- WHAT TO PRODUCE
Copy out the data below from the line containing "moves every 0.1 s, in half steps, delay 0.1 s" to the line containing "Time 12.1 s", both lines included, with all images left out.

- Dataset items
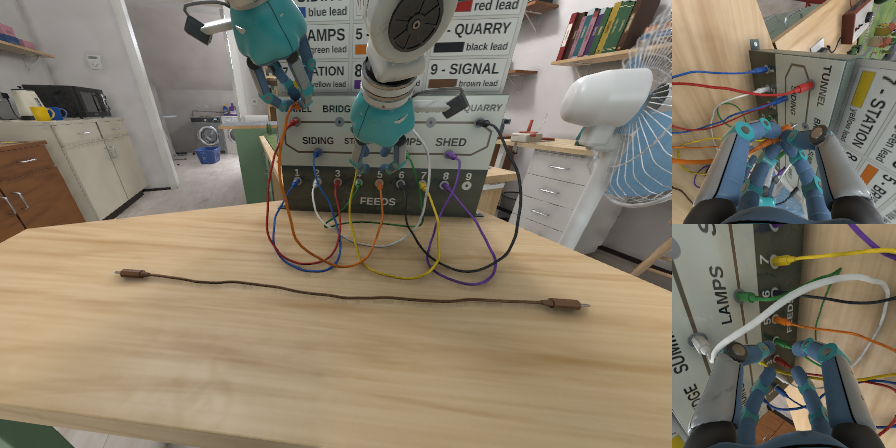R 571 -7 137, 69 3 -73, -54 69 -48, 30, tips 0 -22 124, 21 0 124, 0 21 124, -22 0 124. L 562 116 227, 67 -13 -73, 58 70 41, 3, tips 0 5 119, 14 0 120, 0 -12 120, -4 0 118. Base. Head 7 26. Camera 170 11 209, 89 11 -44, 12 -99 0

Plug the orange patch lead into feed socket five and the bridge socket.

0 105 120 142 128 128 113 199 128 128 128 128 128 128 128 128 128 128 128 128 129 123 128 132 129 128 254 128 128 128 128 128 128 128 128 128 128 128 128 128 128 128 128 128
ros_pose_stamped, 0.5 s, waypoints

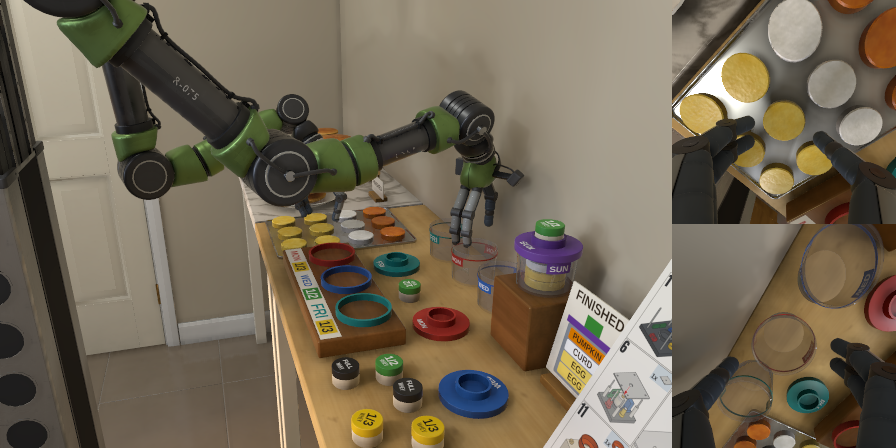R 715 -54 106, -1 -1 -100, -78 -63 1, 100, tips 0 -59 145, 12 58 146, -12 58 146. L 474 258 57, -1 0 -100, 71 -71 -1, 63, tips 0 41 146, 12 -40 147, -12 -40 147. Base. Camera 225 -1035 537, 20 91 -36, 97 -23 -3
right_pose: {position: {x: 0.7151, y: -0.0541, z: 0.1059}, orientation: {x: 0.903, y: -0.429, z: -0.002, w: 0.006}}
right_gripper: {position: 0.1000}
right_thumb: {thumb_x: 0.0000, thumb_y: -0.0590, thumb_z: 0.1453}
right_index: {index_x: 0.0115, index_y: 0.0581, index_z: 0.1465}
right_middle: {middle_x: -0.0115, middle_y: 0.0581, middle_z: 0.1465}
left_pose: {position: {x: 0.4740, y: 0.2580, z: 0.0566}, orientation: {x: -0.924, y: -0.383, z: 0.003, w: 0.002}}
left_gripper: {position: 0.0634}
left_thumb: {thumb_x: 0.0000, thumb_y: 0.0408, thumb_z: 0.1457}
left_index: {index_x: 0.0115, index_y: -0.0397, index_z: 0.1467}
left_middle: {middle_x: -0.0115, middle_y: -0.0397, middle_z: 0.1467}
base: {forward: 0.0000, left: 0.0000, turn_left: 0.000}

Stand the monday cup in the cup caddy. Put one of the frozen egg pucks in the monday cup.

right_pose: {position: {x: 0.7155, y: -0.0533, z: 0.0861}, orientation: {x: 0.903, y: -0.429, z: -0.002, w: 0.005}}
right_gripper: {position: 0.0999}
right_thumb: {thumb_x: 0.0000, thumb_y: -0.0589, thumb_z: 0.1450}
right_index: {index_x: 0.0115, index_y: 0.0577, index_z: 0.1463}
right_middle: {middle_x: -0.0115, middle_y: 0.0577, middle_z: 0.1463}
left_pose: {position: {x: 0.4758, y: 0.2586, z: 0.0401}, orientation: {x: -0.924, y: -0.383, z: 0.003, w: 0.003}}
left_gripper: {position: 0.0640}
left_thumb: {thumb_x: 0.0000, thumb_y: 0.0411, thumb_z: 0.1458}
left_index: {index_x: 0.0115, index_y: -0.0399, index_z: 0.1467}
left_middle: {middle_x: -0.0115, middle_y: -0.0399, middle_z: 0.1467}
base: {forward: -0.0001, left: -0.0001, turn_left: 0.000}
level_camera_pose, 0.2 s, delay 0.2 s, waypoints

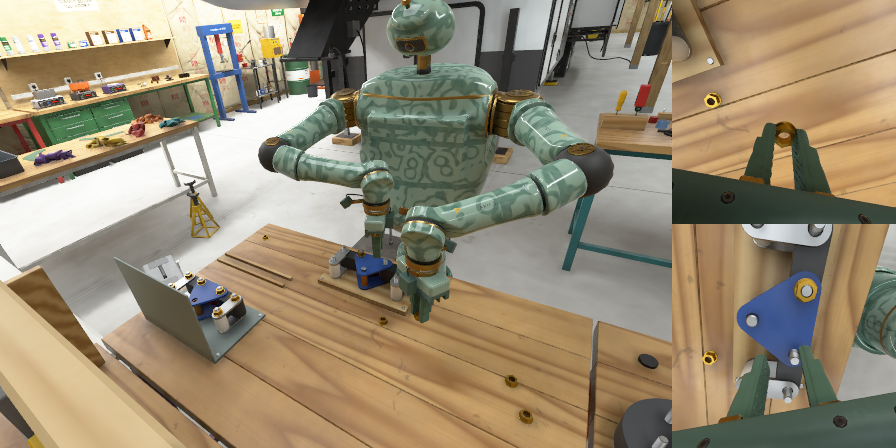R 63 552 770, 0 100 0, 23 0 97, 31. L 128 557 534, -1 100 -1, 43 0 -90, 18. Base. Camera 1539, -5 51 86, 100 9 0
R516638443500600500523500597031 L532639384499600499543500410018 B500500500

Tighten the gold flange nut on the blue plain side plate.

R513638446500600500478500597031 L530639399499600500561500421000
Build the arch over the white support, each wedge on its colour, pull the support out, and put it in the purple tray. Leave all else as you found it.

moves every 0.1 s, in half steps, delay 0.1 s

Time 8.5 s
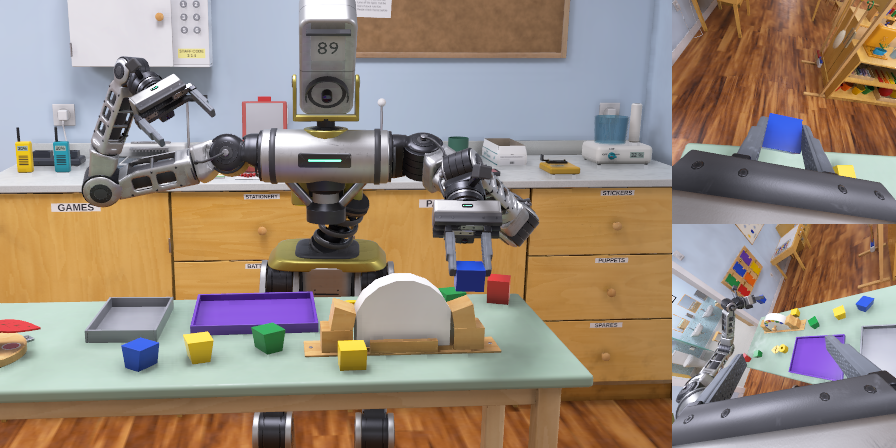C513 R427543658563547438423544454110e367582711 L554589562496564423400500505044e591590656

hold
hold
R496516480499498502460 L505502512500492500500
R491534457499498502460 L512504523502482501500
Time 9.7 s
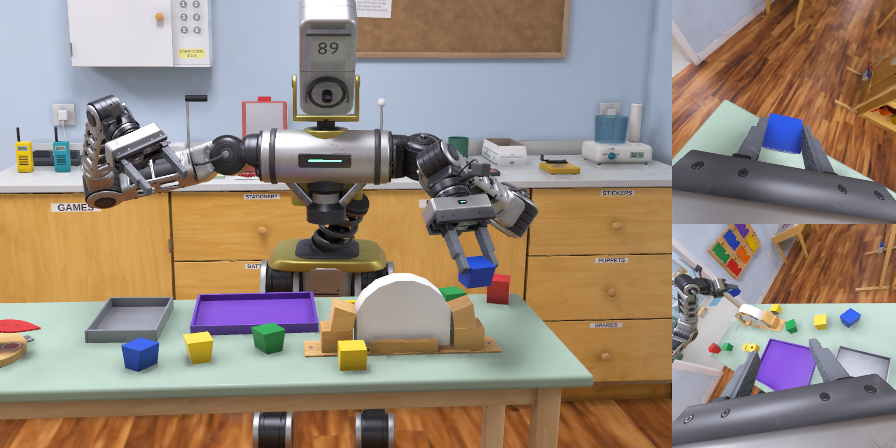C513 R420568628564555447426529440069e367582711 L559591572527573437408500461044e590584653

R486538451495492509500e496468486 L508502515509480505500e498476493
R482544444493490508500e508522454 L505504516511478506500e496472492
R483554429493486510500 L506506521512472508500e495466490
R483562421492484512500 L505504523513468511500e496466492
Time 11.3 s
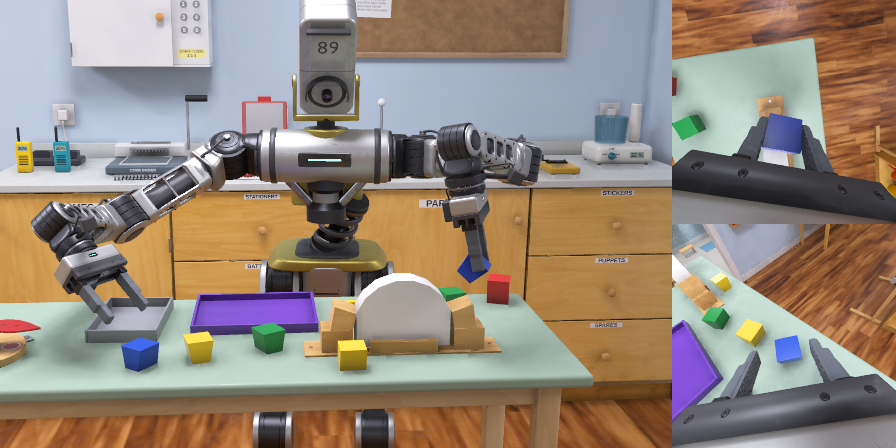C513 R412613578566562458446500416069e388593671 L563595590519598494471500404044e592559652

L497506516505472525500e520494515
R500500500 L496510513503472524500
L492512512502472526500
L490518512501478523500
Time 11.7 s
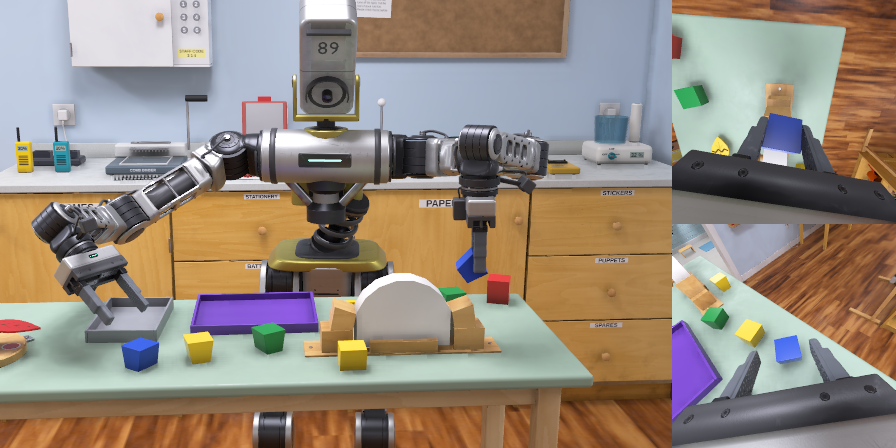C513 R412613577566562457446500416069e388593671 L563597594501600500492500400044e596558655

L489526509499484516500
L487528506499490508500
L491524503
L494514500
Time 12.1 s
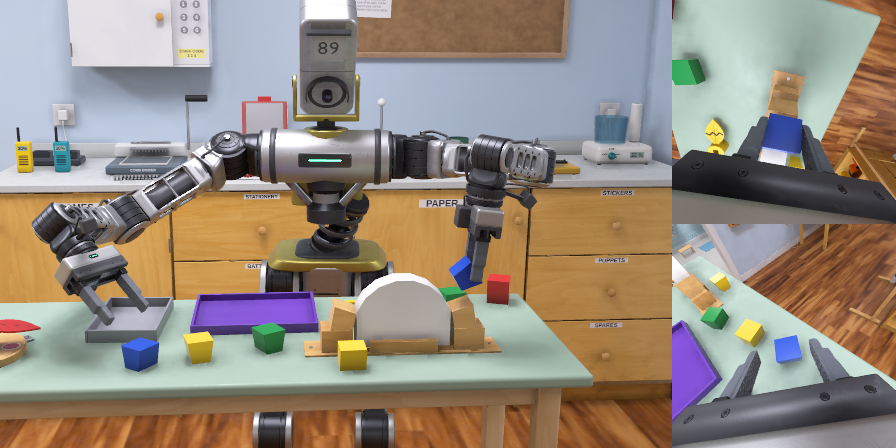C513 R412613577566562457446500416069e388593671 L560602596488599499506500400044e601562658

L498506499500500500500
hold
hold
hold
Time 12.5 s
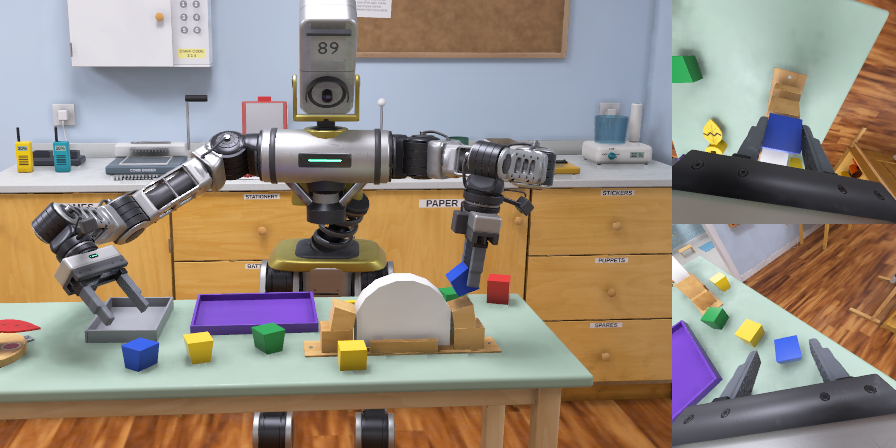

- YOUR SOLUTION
moves every 0.1 s, in half steps, delay 0.1 s

Time 8.5 s
C513 R427543658563547438423544454110e367582711 L554589562496564423400500505044e591590656

hold
hold
R496516480499498502460 L505502512500492500500
R491534457499498502460 L512504523502482501500
Time 9.7 s
C513 R420568628564555447426529440069e367582711 L559591572527573437408500461044e590584653

R486538451495492509500e496468486 L508502515509480505500e498476493
R482544444493490508500e508522454 L505504516511478506500e496472492
R483554429493486510500 L506506521512472508500e495466490
R483562421492484512500 L505504523513468511500e496466492
Time 11.3 s
C513 R412613578566562458446500416069e388593671 L563595590519598494471500404044e592559652

L497506516505472525500e520494515
R500500500 L496510513503472524500
L492512512502472526500
L490518512501478523500
Time 11.7 s
C513 R412613577566562457446500416069e388593671 L563597594501600500492500400044e596558655

L489526509499484516500
L487528506499490508500
L491524503
L494514500
Time 12.1 s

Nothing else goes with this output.